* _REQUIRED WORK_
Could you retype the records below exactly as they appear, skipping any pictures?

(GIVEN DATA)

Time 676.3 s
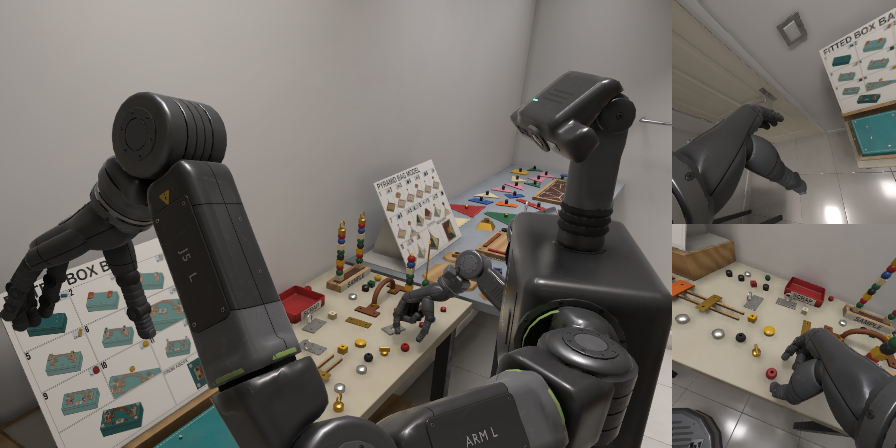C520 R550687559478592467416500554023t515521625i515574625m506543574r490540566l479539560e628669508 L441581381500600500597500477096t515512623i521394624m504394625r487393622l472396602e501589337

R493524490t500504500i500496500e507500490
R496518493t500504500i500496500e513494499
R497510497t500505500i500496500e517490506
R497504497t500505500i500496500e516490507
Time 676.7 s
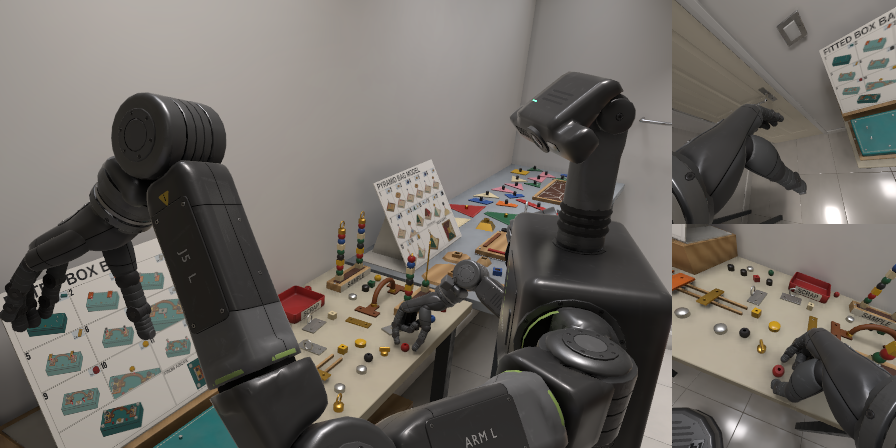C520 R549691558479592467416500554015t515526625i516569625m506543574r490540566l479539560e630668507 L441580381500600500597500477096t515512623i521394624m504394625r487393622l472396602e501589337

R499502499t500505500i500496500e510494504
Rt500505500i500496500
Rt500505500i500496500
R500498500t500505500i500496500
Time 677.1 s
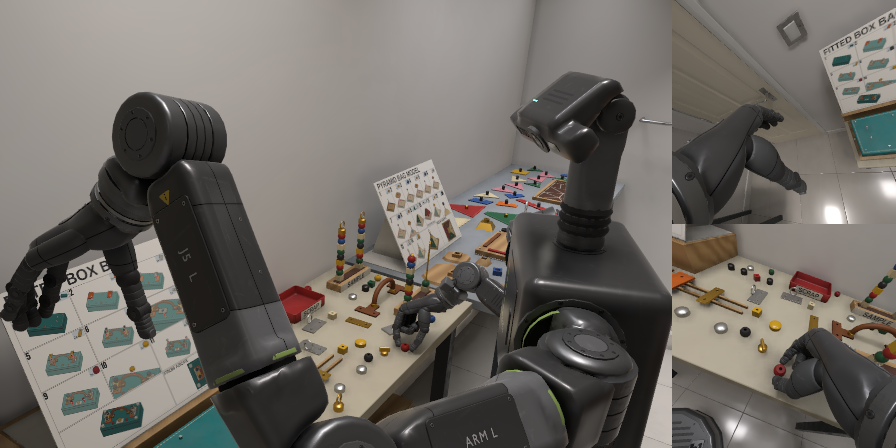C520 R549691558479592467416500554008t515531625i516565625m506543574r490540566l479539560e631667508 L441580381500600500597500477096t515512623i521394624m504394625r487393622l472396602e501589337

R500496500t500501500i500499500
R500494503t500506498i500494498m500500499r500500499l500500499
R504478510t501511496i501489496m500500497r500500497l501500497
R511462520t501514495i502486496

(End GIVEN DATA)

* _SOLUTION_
Time 676.3 s
C520 R550687559478592467416500554023t515521625i515574625m506543574r490540566l479539560e628669508 L441581381500600500597500477096t515512623i521394624m504394625r487393622l472396602e501589337

R493524490t500504500i500496500e507500490
R496518493t500504500i500496500e513494499
R497510497t500505500i500496500e517490506
R497504497t500505500i500496500e516490507
Time 676.7 s
C520 R549691558479592467416500554015t515526625i516569625m506543574r490540566l479539560e630668507 L441580381500600500597500477096t515512623i521394624m504394625r487393622l472396602e501589337

R499502499t500505500i500496500e510494504
Rt500505500i500496500
Rt500505500i500496500
R500498500t500505500i500496500
Time 677.1 s
C520 R549691558479592467416500554008t515531625i516565625m506543574r490540566l479539560e631667508 L441580381500600500597500477096t515512623i521394624m504394625r487393622l472396602e501589337

R500496500t500501500i500499500
R500494503t500506498i500494498m500500499r500500499l500500499
R504478510t501511496i501489496m500500497r500500497l501500497
R511462520t501514495i502486496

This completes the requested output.